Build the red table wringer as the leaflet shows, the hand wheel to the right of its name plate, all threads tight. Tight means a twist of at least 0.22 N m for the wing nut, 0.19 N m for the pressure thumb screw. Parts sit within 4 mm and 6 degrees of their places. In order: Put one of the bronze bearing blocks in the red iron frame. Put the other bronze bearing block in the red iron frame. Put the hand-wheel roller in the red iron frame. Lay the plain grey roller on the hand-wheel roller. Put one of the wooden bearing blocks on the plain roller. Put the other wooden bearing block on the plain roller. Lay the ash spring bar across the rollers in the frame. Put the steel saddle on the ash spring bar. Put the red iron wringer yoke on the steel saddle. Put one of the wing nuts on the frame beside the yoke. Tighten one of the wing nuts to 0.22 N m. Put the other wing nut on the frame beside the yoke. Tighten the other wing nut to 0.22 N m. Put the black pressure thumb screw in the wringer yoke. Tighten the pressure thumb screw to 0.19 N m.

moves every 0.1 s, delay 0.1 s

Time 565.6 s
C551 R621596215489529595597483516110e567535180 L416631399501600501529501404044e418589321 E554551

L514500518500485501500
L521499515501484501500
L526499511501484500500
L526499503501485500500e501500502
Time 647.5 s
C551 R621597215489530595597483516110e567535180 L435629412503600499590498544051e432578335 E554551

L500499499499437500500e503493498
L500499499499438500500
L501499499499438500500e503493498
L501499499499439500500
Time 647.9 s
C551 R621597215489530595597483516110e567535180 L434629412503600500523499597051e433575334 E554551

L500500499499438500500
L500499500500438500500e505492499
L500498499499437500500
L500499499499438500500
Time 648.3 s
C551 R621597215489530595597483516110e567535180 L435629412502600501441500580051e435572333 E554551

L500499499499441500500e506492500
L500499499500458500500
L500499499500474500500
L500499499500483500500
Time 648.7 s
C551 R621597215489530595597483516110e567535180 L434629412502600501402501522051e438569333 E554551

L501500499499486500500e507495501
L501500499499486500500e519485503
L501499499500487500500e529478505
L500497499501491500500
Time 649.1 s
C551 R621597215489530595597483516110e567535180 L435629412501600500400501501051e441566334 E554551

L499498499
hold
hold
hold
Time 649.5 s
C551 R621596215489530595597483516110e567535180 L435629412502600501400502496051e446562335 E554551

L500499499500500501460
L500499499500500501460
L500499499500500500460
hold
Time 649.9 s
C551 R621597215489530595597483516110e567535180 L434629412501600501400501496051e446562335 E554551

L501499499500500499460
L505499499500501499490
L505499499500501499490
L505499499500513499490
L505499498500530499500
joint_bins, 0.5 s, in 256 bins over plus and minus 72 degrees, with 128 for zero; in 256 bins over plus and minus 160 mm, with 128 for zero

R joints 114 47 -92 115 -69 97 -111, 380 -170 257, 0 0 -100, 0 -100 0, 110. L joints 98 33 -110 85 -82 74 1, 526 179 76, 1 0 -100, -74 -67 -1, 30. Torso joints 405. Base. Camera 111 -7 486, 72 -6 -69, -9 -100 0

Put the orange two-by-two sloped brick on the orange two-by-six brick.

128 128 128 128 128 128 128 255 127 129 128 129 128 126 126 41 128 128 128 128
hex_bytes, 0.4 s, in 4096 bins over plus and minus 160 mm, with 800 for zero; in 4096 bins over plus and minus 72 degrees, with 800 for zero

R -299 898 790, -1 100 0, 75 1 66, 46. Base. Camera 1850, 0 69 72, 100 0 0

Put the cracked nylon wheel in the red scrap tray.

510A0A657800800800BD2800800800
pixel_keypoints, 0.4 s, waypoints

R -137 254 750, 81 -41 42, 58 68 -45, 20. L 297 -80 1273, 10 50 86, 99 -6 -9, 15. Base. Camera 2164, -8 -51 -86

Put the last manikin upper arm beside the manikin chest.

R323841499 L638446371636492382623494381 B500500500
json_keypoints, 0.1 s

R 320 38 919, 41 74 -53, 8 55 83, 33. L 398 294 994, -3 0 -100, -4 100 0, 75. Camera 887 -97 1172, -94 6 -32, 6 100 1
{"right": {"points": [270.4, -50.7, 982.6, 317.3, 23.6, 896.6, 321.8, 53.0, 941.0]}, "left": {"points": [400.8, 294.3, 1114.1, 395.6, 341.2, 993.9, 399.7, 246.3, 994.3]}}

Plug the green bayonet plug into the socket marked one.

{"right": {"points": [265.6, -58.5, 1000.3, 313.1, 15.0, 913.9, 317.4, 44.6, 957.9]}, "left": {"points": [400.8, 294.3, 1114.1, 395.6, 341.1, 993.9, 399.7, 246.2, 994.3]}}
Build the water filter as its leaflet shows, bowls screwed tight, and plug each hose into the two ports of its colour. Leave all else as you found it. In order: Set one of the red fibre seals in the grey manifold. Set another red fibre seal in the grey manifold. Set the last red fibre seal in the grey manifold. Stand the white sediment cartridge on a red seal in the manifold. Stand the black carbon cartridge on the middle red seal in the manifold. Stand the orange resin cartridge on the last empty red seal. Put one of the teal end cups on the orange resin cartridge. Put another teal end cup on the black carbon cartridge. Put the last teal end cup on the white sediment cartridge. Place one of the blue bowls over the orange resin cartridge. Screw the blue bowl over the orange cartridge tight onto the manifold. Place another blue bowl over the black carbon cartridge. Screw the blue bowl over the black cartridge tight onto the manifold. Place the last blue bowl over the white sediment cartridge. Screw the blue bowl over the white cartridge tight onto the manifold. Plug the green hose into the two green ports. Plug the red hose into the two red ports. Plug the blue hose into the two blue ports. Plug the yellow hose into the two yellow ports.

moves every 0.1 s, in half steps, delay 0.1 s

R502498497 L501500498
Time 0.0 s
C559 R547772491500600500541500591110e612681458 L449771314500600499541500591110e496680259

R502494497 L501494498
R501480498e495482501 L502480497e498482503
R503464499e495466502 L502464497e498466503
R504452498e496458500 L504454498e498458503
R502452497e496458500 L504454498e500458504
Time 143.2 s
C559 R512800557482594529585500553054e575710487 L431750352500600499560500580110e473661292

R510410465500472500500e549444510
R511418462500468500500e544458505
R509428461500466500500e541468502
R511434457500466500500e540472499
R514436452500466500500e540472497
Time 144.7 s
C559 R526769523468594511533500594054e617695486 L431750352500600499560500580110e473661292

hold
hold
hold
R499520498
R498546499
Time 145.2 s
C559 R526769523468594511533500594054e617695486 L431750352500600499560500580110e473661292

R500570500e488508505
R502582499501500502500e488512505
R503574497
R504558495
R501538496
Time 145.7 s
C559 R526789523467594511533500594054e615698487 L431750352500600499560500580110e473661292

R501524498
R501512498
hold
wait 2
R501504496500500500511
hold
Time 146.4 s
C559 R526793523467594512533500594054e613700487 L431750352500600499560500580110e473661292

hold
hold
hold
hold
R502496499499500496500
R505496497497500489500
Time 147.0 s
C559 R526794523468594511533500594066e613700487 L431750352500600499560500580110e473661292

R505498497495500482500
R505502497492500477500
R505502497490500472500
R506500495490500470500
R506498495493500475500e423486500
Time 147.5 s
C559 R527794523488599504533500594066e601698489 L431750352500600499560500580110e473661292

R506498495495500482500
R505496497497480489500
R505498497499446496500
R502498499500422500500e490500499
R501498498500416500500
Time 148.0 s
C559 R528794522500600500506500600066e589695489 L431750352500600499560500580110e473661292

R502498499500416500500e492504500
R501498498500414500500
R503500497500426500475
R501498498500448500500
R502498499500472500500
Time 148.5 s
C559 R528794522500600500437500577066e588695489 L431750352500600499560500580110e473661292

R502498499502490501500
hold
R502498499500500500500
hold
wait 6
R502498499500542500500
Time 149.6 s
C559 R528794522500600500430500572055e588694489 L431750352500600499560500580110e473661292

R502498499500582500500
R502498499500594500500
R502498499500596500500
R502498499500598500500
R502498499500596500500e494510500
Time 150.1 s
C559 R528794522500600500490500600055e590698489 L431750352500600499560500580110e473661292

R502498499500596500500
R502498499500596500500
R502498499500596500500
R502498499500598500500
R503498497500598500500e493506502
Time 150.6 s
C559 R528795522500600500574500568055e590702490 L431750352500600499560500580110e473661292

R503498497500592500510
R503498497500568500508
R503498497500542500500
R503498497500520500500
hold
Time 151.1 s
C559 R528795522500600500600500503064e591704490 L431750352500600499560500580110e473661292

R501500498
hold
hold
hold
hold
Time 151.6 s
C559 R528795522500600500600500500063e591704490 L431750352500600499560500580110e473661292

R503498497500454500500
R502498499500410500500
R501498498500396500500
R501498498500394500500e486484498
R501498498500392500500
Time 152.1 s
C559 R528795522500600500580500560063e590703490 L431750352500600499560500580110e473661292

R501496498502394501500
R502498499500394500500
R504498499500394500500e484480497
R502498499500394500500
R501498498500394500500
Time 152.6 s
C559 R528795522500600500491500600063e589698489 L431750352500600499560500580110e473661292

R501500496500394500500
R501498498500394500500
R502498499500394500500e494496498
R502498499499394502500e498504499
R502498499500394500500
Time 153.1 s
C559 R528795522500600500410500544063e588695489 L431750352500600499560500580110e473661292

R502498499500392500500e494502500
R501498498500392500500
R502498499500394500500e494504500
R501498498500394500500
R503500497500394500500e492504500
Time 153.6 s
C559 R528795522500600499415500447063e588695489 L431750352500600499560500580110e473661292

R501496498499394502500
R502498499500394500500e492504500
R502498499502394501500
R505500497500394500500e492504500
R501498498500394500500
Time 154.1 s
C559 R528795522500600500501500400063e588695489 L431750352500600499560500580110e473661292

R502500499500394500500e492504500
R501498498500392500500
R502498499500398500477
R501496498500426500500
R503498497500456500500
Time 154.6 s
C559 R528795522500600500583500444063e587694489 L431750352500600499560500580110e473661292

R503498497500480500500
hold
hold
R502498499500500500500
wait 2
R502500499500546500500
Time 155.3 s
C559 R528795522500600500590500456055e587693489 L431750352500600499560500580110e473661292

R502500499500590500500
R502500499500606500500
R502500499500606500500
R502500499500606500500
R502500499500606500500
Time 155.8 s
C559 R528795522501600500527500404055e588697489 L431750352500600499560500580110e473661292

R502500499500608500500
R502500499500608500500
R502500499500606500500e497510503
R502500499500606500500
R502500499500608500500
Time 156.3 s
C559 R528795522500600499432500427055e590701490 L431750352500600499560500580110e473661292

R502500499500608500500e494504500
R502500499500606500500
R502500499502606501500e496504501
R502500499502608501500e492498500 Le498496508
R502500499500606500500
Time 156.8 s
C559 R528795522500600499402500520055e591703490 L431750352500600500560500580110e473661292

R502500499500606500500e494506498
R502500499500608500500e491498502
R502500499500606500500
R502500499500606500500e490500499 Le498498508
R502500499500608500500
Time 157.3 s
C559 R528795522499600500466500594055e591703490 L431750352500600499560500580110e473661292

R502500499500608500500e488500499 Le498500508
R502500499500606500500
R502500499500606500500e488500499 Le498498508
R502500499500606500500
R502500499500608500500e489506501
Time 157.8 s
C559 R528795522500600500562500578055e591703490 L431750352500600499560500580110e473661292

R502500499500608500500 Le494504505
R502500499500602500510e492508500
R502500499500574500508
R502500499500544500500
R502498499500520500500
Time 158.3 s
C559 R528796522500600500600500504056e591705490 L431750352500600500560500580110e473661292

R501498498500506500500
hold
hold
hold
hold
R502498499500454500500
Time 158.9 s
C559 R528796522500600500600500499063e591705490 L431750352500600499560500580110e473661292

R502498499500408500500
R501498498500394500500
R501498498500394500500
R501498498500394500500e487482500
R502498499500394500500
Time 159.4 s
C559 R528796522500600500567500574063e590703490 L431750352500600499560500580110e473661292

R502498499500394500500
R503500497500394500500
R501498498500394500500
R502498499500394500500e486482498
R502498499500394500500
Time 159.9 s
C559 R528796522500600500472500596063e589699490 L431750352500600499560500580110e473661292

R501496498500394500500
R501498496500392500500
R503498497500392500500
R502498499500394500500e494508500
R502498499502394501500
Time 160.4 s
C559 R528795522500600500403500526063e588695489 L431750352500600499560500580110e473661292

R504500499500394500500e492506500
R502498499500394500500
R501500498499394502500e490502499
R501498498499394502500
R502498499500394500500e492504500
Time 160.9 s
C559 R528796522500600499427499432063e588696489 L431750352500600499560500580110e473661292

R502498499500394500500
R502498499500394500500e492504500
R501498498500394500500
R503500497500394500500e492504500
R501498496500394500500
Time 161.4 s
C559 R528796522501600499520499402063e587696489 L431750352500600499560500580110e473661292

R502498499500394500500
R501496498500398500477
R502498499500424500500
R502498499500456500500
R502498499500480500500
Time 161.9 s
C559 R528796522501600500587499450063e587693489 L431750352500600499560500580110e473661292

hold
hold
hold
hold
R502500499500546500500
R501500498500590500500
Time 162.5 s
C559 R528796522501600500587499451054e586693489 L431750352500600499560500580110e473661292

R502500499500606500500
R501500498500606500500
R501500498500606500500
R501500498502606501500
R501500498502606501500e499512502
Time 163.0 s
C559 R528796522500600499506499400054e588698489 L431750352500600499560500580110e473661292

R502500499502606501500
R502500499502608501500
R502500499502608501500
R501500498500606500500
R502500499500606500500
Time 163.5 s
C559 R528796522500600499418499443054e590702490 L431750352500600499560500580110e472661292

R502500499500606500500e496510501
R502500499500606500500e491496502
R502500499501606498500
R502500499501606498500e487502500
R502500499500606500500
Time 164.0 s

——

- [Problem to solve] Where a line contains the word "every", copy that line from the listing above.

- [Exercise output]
moves every 0.1 s, delay 0.1 s
moves every 0.1 s, in half steps, delay 0.1 s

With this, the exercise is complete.